Otitis testicular: mi niño no me escucha

Aún recuerdo muerta de risa el día en que al ir a recoger a mi hijo a casa de los abuelos, mi suegro, muy serio, me dijo que tenía que llevar a mi hijo al médico.
– ¿Por qué?? – pregunté yo preocupada -. ¿Ha pasado algo?
– Es que el niño no oye bien. Cualquier cosa que se le dice contesta con un “¿eh?” o “¿qué?
No pude evitar una sonrisilla mientras le decía:
– El niño lo que tiene es otitis testicular.
Mira… ese abuelo al que se le arrasan los ojos al oír mis palabras. Ese temblorcillo de labios. Esa cara de pena suprema. Y con un hilo de voz consiguió decir:
– ¿Y eso es grave?
Aquí ya no pude más. Pensaba que literalmente me iba a mear de risa.
– ¡El niño no tiene nada! ¡Lo que pasa es que escucha lo que le sale de los cojones!
Y es que, queridos lectores, el 99,9% de los infantes sufren de este mal, llamado otitis testicular, que no es mal para ellos, pero sí para los que tenemos que lidiar día tras día con los “¿Eh?, ¿qué?, ¿cómo?” e infinidad de variantes de muletillas que vienen a indicar que nuestros hijos no tienen ningún interés en lo que les estamos contando.
otitis, otitis testicular, problemas de audición, falta de atención
Además, es un mal que afecta a niños y niñas de todas las edades por igual, y si nos ponemos sexistas, de la misma forma que hablamos de otitis testicular para los niños, podemos hablar de otitis vaginal para las niñas, o lo que es lo mismo, que escuchan lo que les sale del coño.
Porque no es lo mismo oír que escuchar. Ni de lejos. Oír oyen de puta madre. Los sonidos les llegan de forma melodiosa al oído. Pero escuchar o atender a lo que los adultos tengamos a bien decir es otra cosa.
Un día lancé la pregunta en la página de facebook, a ver si es que mi hijo era un pasota o era algo generalizado y todos, repito, todos, coincidieron con que los peques sufren otitis testicular en mayor o menor grado. E incluso parece que en algunos casos empeora con la edad. La verdad es que a la vez que me hacía gracia me hizo estrujarme los sesos para buscar una solución.
Hagamos la prueba o experimento.
– Adrián, vamos a vestir para ir a comprar.
– ¿Eh? – sin levantar la vista siquiera de lo que esté haciendo en ese momento.
– Que si nos vestimos para ir a comprar.
– ¿Eh?
– ¿Quieres venir a comprar conmigo?
– ¿Eh?
– Que si quieres una chuche, cariño.
– Sííííí, por favor, mamáááá! – ¡Hostias!

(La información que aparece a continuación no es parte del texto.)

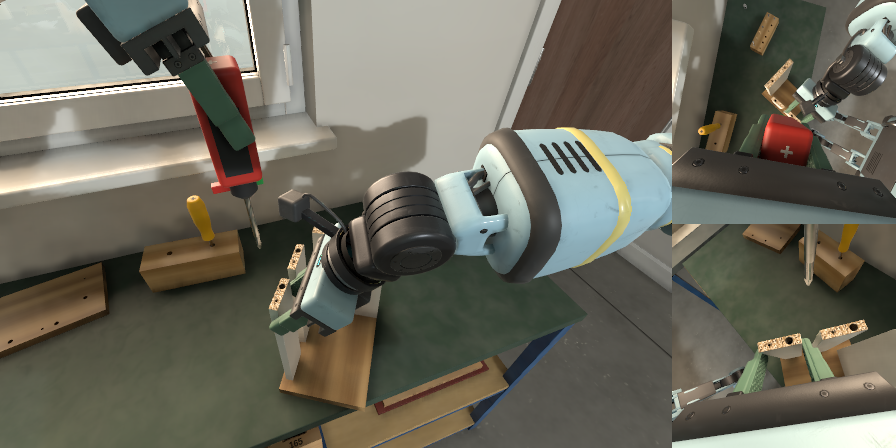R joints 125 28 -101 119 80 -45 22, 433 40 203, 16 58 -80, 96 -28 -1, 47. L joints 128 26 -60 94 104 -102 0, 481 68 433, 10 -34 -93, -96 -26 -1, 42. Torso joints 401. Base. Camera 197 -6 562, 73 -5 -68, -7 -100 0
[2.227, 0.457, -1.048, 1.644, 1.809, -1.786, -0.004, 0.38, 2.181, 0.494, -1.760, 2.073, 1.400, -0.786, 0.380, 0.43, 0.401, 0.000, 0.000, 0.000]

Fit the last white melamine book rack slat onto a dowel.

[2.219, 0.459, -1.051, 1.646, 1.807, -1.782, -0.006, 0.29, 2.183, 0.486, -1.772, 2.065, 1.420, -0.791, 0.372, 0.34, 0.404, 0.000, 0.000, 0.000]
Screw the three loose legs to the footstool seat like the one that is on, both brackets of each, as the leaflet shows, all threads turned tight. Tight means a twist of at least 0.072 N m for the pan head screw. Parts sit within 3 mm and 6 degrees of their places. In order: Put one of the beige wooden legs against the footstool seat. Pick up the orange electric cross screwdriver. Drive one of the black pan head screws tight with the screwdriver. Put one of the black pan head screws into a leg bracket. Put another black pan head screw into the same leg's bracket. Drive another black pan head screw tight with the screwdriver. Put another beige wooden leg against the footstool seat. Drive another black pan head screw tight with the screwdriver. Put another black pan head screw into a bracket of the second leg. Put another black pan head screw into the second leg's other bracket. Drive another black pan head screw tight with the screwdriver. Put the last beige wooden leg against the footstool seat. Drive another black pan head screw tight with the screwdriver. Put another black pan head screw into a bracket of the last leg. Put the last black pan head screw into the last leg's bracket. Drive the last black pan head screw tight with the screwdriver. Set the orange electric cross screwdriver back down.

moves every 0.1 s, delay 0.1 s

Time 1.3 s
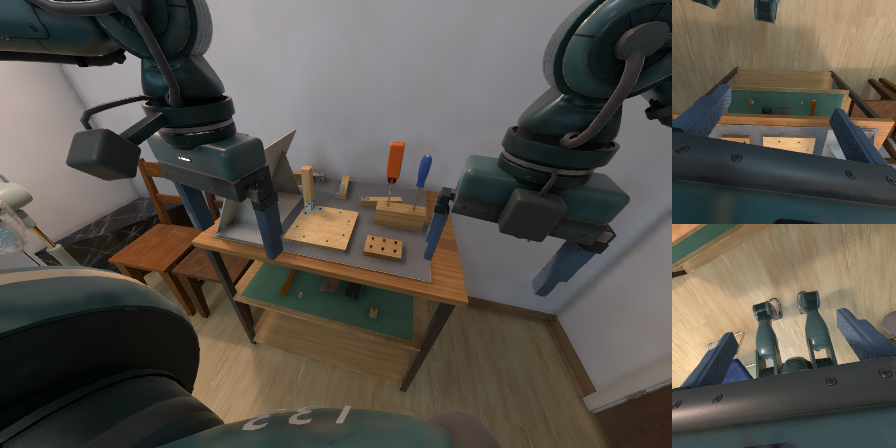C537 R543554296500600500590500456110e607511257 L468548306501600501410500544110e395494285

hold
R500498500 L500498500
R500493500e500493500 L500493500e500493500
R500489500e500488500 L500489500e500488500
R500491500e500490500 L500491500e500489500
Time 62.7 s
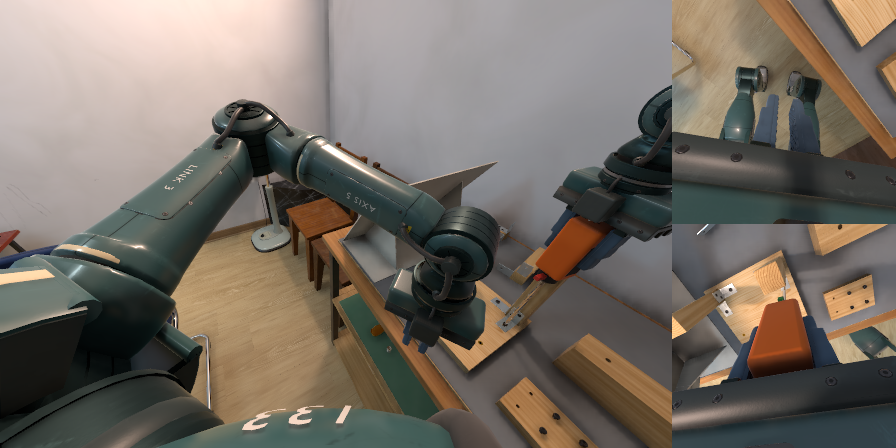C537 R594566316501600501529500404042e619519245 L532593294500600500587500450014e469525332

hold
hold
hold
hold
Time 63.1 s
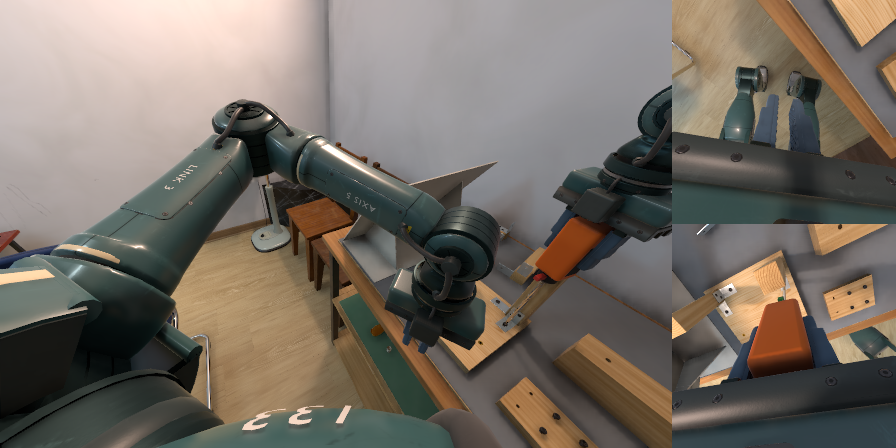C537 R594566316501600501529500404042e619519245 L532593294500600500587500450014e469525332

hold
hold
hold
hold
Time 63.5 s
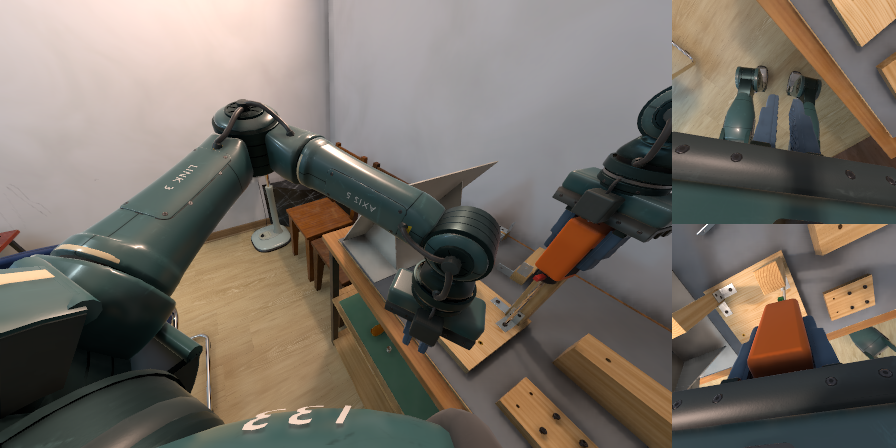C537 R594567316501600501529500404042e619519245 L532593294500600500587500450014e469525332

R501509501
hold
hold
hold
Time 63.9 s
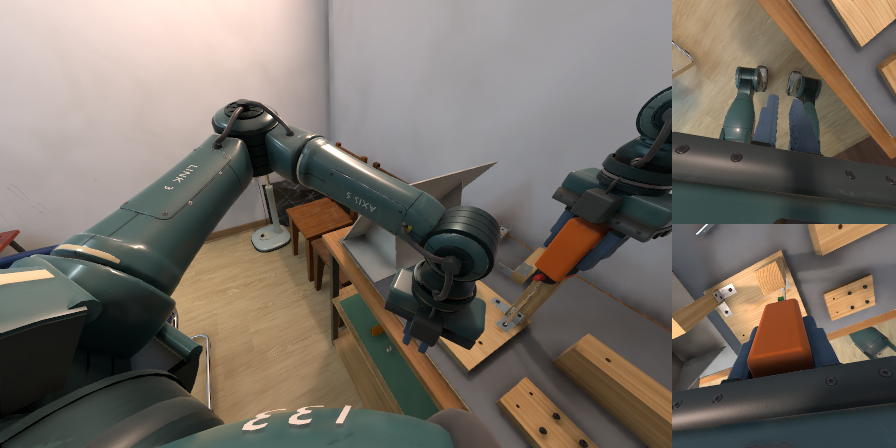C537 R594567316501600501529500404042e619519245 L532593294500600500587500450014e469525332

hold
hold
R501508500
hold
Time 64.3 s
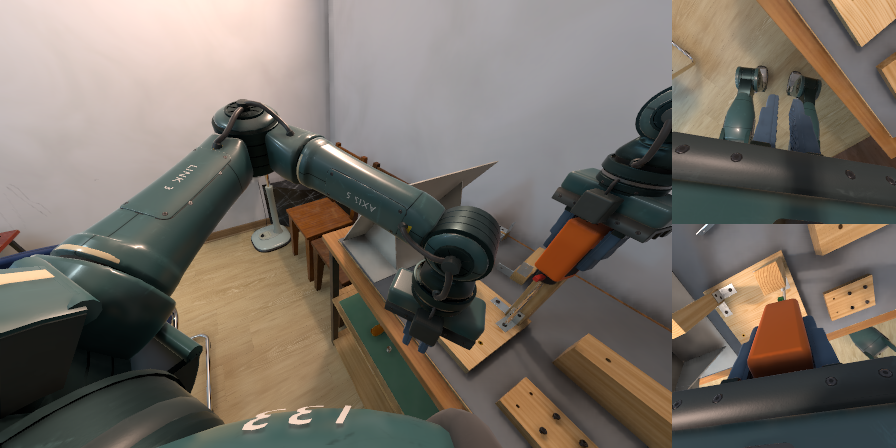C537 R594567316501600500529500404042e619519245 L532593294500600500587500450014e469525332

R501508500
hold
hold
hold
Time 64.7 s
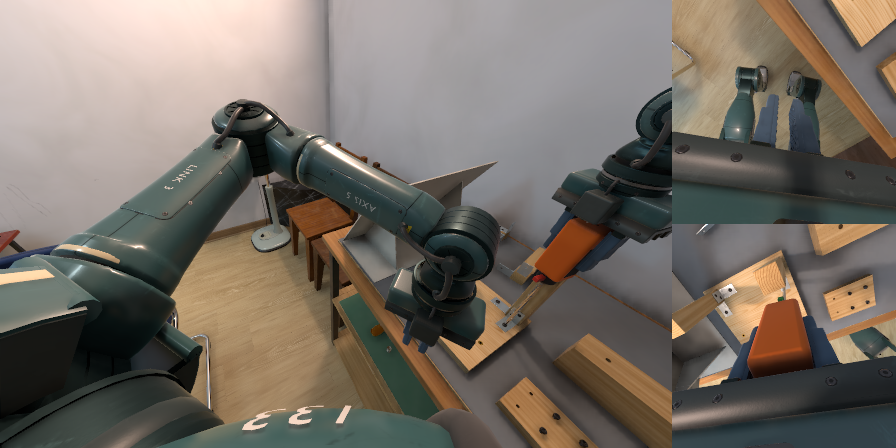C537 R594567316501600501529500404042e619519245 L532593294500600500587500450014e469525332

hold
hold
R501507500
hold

Hasta levanta la cabeza y establece contacto visual.
EUREKAAAAAAA, ¡¡¡que repiquen las campanas!!!! Habemus solución. Algo así como utilizar SEO pero aplicado a la maternidad, buscando posicionamiento en esos cerebritos de nuestros retoños. Sólo hay que usar palabras clave que llamen su atención. Caca, culo, pedo, pis. 

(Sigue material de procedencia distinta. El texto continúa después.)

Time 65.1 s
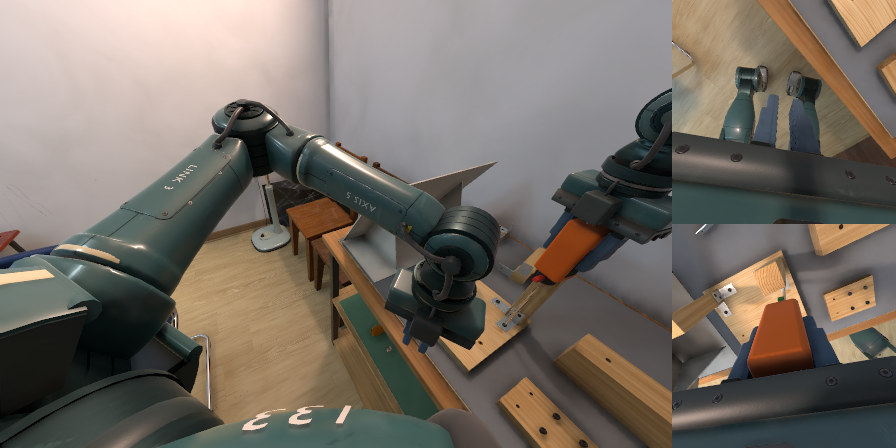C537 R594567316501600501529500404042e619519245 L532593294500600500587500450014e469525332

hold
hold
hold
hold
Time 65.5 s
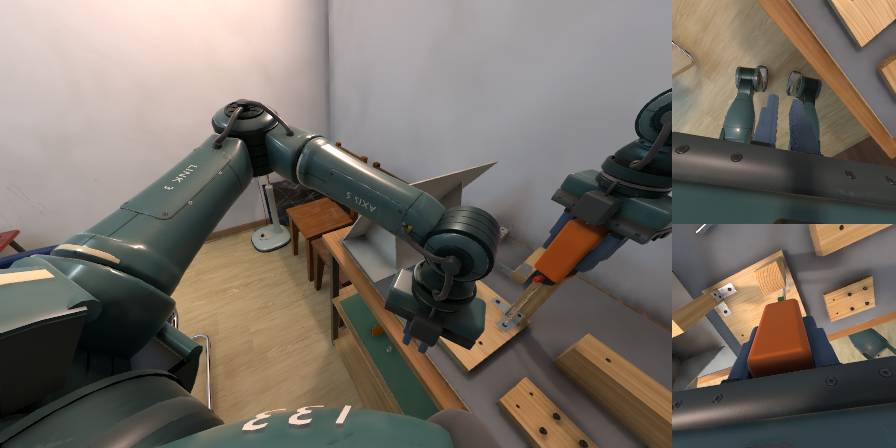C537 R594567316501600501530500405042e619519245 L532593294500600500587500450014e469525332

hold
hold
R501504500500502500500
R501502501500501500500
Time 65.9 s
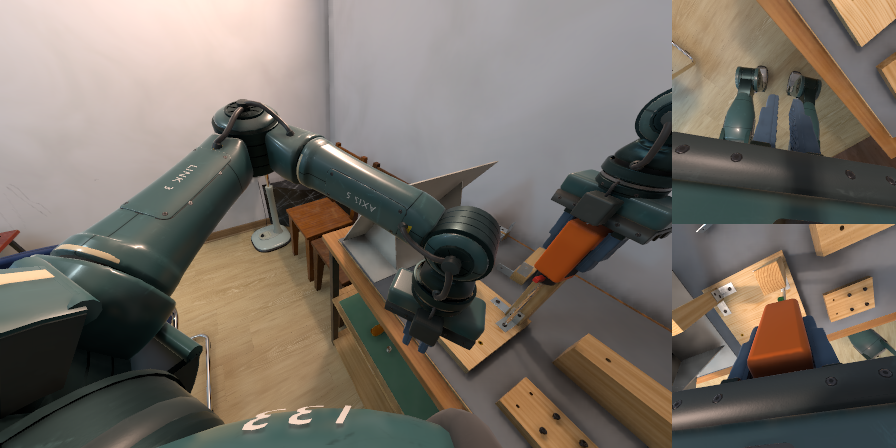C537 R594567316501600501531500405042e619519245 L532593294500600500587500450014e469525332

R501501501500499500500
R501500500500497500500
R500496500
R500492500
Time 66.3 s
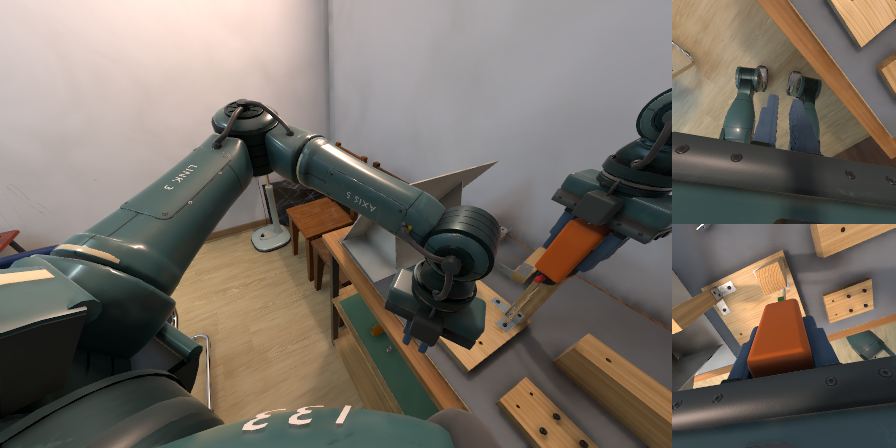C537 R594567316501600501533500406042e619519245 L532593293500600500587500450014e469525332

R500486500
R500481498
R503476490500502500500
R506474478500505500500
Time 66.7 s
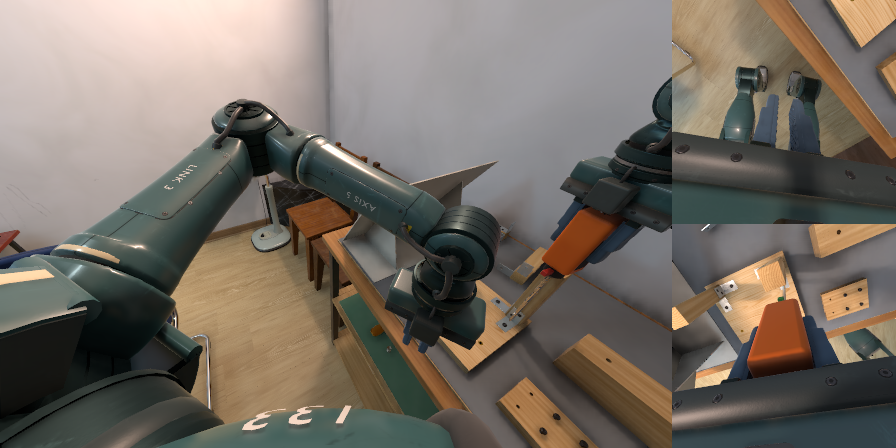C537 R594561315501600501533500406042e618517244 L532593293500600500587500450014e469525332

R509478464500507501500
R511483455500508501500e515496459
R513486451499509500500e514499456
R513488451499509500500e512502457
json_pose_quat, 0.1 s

Pero ojo, usadlas con cordura. Cualquier uso en la vía pública delante de chorrocientas personas puede dar pie a que se desconojonen de nosotros o bien que piensen que tenemos el síndrome de Tourette. ¿Qué palabras son mágicas para vuestros hijos? Pues usadlas.
¿Tus hijos también sufren de otitis testicular o vaginal? ¿También pasan de lo que decís? Si es así, comparte este post, que todos sepan que no estamos solos XD.

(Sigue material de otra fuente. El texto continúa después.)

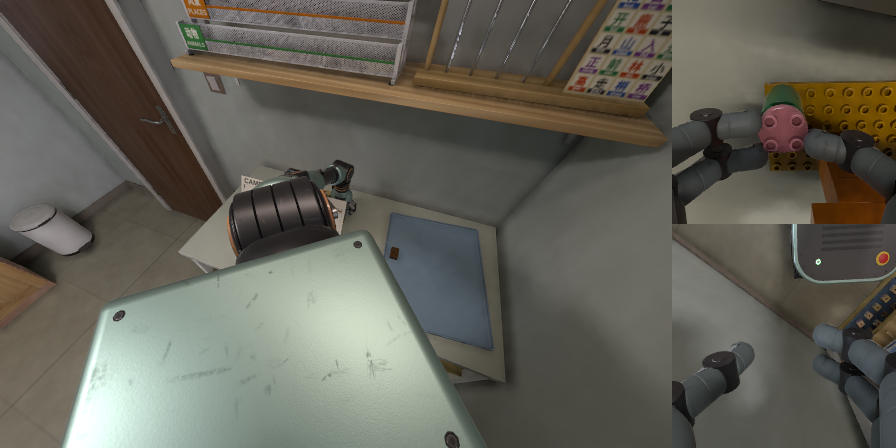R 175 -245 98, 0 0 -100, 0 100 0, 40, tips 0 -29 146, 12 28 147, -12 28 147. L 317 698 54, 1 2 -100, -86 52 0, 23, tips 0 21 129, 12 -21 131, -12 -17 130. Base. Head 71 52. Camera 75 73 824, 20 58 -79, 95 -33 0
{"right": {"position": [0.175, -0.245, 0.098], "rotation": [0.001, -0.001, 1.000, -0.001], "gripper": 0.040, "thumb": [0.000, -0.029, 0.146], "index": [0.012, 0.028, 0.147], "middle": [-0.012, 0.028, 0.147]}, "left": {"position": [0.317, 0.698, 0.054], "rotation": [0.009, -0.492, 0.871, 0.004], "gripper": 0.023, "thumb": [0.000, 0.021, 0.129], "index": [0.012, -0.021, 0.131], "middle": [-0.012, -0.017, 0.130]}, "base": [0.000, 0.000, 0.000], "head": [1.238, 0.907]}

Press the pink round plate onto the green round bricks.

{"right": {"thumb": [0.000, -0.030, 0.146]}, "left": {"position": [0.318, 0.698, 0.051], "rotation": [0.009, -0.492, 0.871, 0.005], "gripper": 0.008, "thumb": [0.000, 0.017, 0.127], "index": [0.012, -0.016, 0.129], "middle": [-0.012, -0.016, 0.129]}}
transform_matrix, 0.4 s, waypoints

PD. Mi marido dice que lo ha heredado de mí, que hablar conmigo es como hablarle a la pared. Sortijas, pendientes, bombones… podrían ser buenas palabras clave para llamar mi atención.

22 Replies to “Otitis testicular: mi niño no me escucha”

  1. jajajajajaja lo que he reído! Yo estaba toda preocupada con el título diciendo "ay, madre y esto existe-?". Perdóname, sabes que soy guiri.
    Que jartá de reír!
    Como todos los niños, son la leche. Saben más que una!
    Por cierto, que blog tan bonito! Como su dueña, claro. Un besazo!!!